The Fed has raised borrowing costs by 525 basis points since March 2022 in a bid to cool demand across the economy. Financial markets initially expected the first rate cut to come in March, which then got pushed back to June and now to September.

Official data showed on Thursday the U.S. economy grew at an annualized rate of 1.3% from January through March, down from the previous estimate of 1.6% after downward revisions to consumer spending.

Although inflation is “moving in the right direction,” said Kyle Chapman, FX markets analyst at Ballinger Group, “policymakers are definitely not out of the woods yet.”
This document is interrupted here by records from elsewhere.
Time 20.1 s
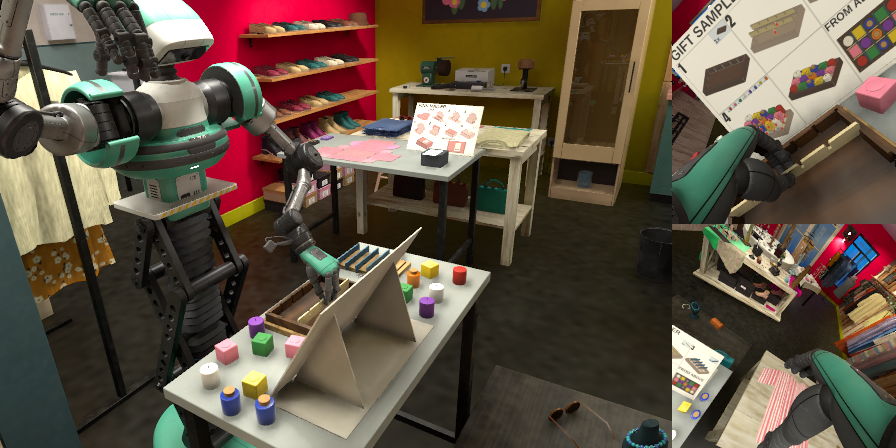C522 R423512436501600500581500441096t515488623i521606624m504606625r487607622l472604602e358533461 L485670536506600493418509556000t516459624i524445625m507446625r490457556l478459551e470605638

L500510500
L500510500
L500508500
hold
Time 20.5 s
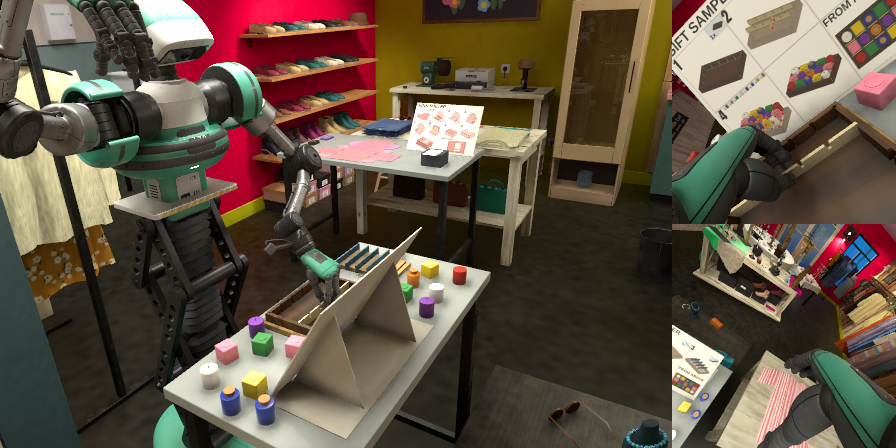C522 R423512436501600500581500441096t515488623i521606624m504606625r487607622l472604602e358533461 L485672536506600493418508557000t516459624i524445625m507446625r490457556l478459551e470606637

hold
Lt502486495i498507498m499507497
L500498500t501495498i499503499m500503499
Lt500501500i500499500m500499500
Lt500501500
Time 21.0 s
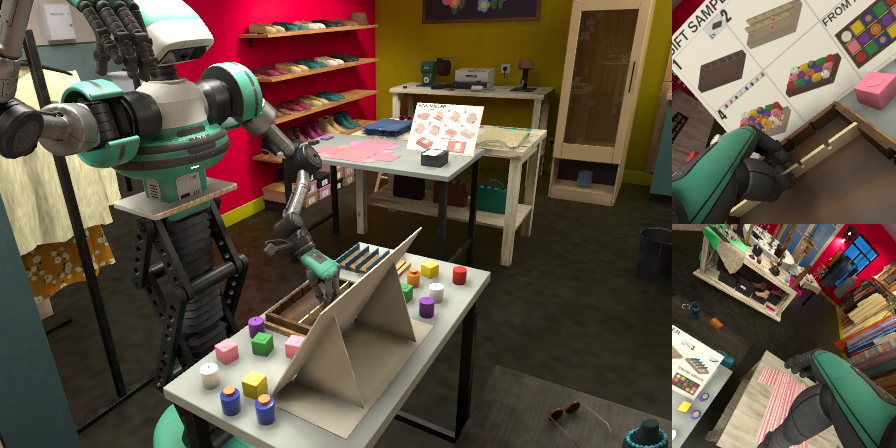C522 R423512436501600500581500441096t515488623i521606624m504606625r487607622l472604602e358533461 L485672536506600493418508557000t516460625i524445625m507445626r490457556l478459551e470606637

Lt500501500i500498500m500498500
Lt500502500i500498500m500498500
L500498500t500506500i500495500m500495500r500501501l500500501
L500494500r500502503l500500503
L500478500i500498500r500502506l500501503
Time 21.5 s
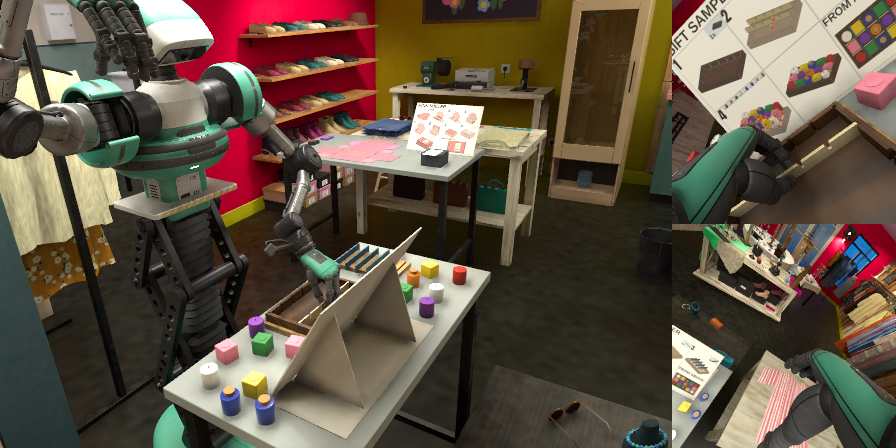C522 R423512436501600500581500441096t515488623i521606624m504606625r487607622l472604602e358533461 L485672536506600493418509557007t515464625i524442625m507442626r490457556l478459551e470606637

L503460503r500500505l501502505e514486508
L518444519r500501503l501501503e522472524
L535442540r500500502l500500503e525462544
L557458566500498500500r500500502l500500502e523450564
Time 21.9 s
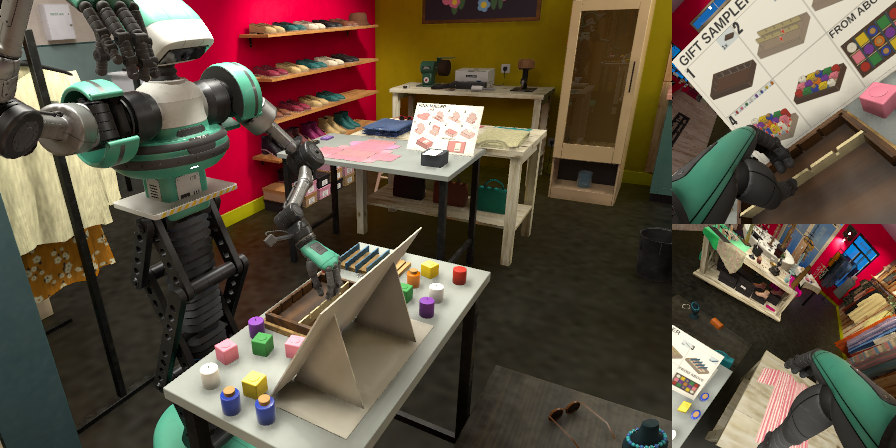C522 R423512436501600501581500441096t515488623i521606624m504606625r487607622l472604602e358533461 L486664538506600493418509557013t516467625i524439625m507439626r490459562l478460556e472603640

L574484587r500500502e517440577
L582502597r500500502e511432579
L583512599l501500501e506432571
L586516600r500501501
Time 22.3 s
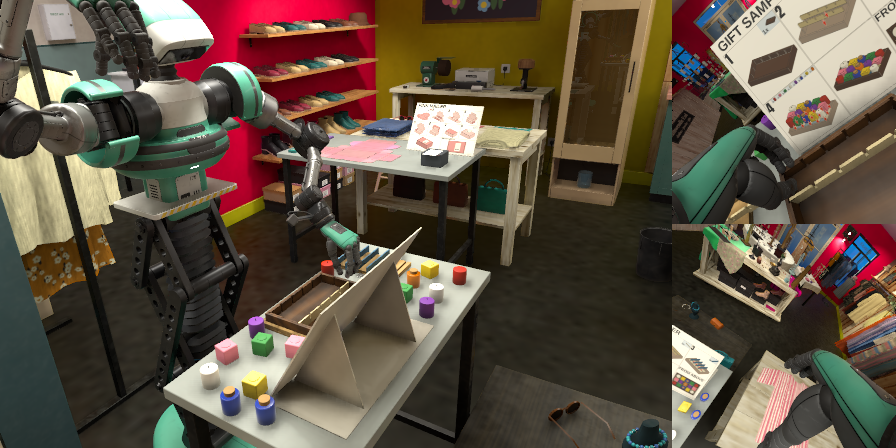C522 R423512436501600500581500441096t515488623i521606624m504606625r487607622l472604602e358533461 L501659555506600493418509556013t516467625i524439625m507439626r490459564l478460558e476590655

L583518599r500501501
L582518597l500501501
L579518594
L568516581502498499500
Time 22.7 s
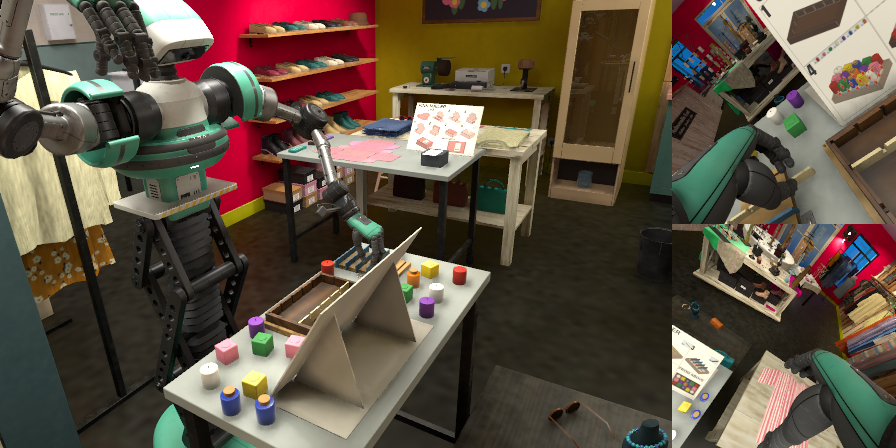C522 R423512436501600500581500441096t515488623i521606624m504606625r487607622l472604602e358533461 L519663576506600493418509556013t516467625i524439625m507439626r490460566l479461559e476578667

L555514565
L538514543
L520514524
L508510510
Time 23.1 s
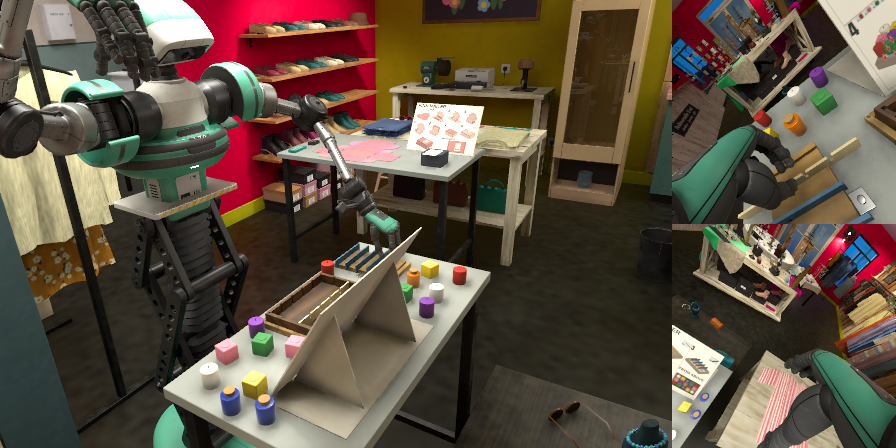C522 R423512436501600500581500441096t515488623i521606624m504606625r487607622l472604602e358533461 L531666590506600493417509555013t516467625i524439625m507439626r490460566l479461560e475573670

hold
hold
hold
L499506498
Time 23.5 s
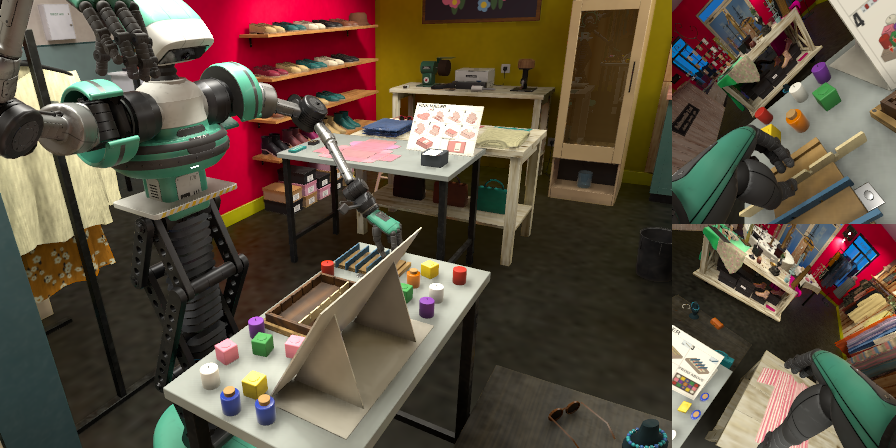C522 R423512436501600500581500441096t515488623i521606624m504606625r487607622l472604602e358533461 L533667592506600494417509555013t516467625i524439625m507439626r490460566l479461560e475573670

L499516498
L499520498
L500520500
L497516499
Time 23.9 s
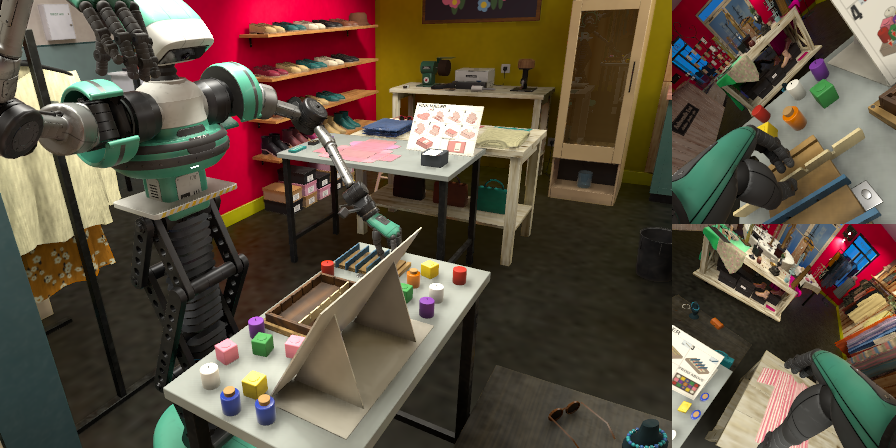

“I would caution against overinterpreting a single month’s data,” he said.

EURO ZONE INFLATION

The euro edged up after data showed price pressures in the euro zone picked up faster than expected in May, complicating the outlook for the European Central Bank.

The euro was up 0.41% to $1.0876. French inflation data released earlier on Friday, and German and Spanish figures earlier this week, all came in slightly higher than expected.

The numbers have not altered the view in markets that the ECB will cut rates when it meets next week.

According to all 82 economists polled by Reuters, an ECB rate cut on June 6 appears certain, with a majority predicting further reductions in September and December.

Elsewhere, the yen strengthened, leaving the dollar down 0.15% at 156.58, but off this week’s four-week high as Japan’s finance minister repeated warnings about excessive currency volatility.

The Ministry of Finance released data on Friday confirming that Japanese authorities spent 9.79 trillion yen ($62.2 billion) intervening in the foreign exchange market to support the yen over the past month, in moves that kept the currency from testing new lows but are unlikely to reverse a longer-term decline.

Data on Friday showed core consumer inflation in Tokyo accelerated in May, but price growth excluding the effect of fuel eased, heightening uncertainty over the timing of the Bank of Japan’s next rate hike.

The offshore Chinese yuan was broadly steady versus the dollar at 7.2594 after an official factory survey showed China’s manufacturing activity unexpectedly fell in May.

(Reporting by Hannah Lang in New York and Joice Alves; additional reporting by Brigid Riley; Editing by Kirsten Donovan)

Frequently Asked Questions

What is inflation?
Inflation is the rate at which the general level of prices for goods and services rises, eroding purchasing power. It is typically measured by the Consumer Price Index (CPI) or the Personal Consumption Expenditures (PCE) price index.
What is the Federal Reserve?
The Federal Reserve, often referred to as the Fed, is the central bank of the United States. It regulates the U.S. monetary and financial system, including setting interest rates and controlling the money supply.
What is a currency index?
A currency index measures the value of a currency against a basket of other currencies. It helps traders and investors assess the strength or weakness of a currency in the foreign exchange market.
What is the euro zone?
The euro zone is a group of European Union countries that have adopted the euro as their official currency. It facilitates easier trade and economic stability among member nations.
What is the Personal Consumption Expenditures (PCE) price index?
The PCE price index measures the average change over time in the prices paid by consumers for goods and services. It is a key indicator used by the Federal Reserve to gauge inflation.